Because the iPhone isn’t a phone: its a Mac that happens to make phone calls.
That’s the real beauty of it, I think. The mobile landscape today is highly disparate and varied today, much more so than the desktop environment. This leads to wildly different user experiences across phones and even applications for the same phone. By enforcing Mac-like standards on the phone’s apps and functionality, they’ve drastically reduced the impedance mismatch between the desktop and phone experiences.
Oh, yeah, and they rocked out on a bunch of other things, too:
- Fixing issues and adding features via iTunes-based software update is pure genius; people are already totally acclimated to that mode via the iPod
- Getting YouTube to spit H.264 video so that the hardware decoder can take care of it. Flash would have required main CPU time, thus reducing battery life: this way, people get YouTube videos and longer battery life! (unlike the new Flash Lite phones from VZ)
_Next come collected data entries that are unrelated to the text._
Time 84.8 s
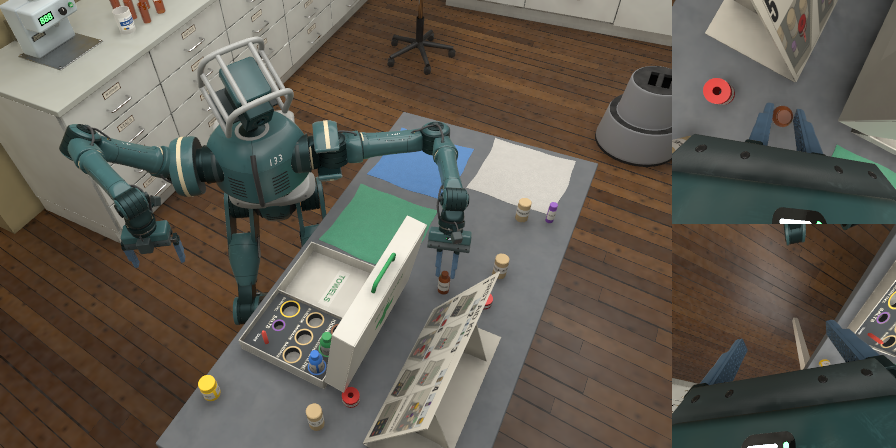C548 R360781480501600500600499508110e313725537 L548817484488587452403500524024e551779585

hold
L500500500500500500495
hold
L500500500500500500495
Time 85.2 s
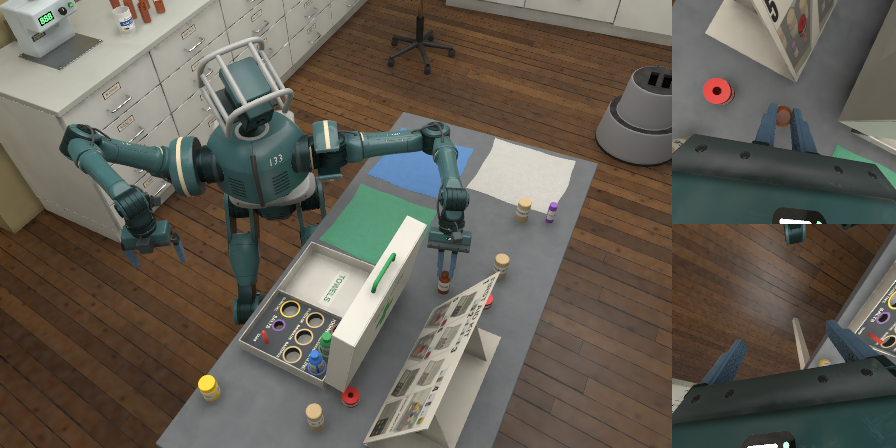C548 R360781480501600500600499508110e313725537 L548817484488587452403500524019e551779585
- OMFG: tabbed browsing on a phone!!!! Dood, that might be worth the loot right there, for realz
- Only one hardware button: beautiful and no need to figure out what to do with all those other buttons when you reconfigure the UI with a software update
I think the Verizon executives will rue the day they kicked Jobs out of their offices. It was an incredibly stupid move not to ride this wave. Others think that perhaps that mistake will come to be known as the “not-buying-DOS-outright” mistake the ultimately leads to their irrelevance in the marketplace.
I never had a smartphone before and never had a data plan, either. I’ll probably keep the latter for a good while, but “smartphones” are now a total joke. Oh, and to all the naysayers talking about “iPhone won’t work with corporate email systems”: I was up and running with email from our Exchange servers in under a minute from the iPhone. Eat that.